It is also possible to obtain the full distribution of the values for the curve and for the parameters by providing the argument full_results=True and by looking at result.full_results.

Defining the functions and residuals

User-defined function

The function must be a two argument python function:

  1. the parameters of the function, provided either as a tuple or a ndarray
  2. the values on which the function is to be evaluated, provided as a single value or a ndarray

If the second argument is a ndarray of shape (...,N), the output must be a ndarray of shape (N,).

If is also possible to provide the function computing the Jacobian of the estimation function. The arguments are the same as for the function, but the shape of the output must be (P,N), where P is the number of parameters to be fitted, unless the option col_deriv is set to 0, in which case the shape of the output must be (N,P).

User-defined residuals

It is also possible to redefine the notion of residuals. A common example is to use the log of the residuals. It is most applicable if the standard deviation of the residuals is proportional to the fitted quantity. The residual should be a function of two arguments:

  1. the measured data
  2. the fitted data

For example, the log residuals would be:

>>> def log_residuals(y1, y0):
...   return np.log(y1/y0)

As for the user-defined function, it is possible to provide the jacobian of the residuals. It must be provided as a function of 3 arguments:

  1. the measured data
  2. the fitted data
  3. the jacobian of the function on the fitted data

The shape of the output must be the same as the shape of the jacobian of the function. For example, if col_deriv is set to True, the jacobian of the log-residuals will be defined as:

>>> def Dlog_residual(y1, y0):
...   return -1/y0[np.newaxis,:]

This is because:

\[\mathcal{J}\left(\log\frac{y_1}{y_0}\right) = -\frac{\mathcal{J}(y_0)}{y_0}\]

as \(y_1\) is a constant, and \(y_0\) depend on the parameters.

Also, methods like the residuals bootstrapping will require a way to apply residuals on fitted data. For this, you will need to provide a function such as:

>>> def invert_log_residuals(y, res):
...   return y*np.exp(res)

This function should be such that this expression returns always true:

>>> all(log_residuals(invert_log_residuals(y, res), y) == res)

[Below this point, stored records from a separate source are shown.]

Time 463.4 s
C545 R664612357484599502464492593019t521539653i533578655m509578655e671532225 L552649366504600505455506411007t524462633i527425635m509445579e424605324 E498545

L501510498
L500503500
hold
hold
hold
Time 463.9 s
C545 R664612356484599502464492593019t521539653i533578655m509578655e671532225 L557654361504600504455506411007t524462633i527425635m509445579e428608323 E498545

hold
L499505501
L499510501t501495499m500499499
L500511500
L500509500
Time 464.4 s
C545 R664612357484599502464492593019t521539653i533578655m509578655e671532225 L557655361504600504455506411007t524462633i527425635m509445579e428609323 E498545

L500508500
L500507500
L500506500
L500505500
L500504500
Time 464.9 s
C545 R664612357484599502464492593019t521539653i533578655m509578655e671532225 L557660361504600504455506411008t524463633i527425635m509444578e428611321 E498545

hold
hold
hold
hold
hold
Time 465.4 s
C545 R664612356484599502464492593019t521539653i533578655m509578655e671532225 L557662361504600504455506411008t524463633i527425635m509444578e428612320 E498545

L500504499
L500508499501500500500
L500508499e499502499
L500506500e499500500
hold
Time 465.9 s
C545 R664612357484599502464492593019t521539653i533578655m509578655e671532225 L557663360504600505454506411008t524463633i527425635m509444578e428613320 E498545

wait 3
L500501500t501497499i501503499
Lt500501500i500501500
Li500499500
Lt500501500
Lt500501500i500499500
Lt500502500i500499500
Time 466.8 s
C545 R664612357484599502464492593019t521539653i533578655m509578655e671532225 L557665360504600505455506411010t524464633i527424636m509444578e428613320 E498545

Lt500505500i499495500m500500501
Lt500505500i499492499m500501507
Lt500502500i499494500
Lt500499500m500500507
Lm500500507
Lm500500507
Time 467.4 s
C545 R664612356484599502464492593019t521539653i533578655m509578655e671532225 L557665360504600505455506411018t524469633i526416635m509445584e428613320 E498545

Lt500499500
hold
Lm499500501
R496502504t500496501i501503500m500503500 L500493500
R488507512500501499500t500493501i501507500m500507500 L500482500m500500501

Of course, working with floating point values, this is usually not happening. So a better test function would be:

>>> sum((log_residuals(invert_log_residuals(y, res), y) - res)**2) < epsilon

Using the functions/residuals defined for the GUI

It is also possible to use the functions and residuals defined for the GUI. The interface for this are via the modules pyqt_fit.functions and pyqt_fit.residuals.

The list of available functions can be retrieved with:

>>> pyqt_fit.functions.names()
['Power law', 'Exponential', 'Linear', 'Logistic']

And a function is retrieved with:

>>> f = pyqt_fit.functions.get('Logistic')

The function is an object with the following properties:

__call__
Evaluate the function on a set of points, as described in the previous section
Dfun
Evaluate the jacobian of the function. If not available, this property is set to None
args
Name of the arguments
description
Formula or description of the evaluated function
init_args
Function provided a reasonnable first guess for the parameters. Should be called with f.init_args(x,y).

In the same way, the list of available residuals can be retrieved with:

>>> pyqt_fit.residuals.names()
['Difference of the logs', 'Standard']

And a residuals function is retrieved with:

>>> r = pyqt_fit.residuals.get('Difference of the logs')

The residuals is an object with the following properties:

__call__
Evaluate the residuals, as described in the previous section
Dfun
Evaluate the jacobian of the residuals. If not available, this property is set to None
invert
Function that apply the residuals to a set of fitted data. It will be called as r.invert(y, res). It should have the properties of the invert function described in the previous section.
description
Description of the kind of residuals
name
Name of the residuals.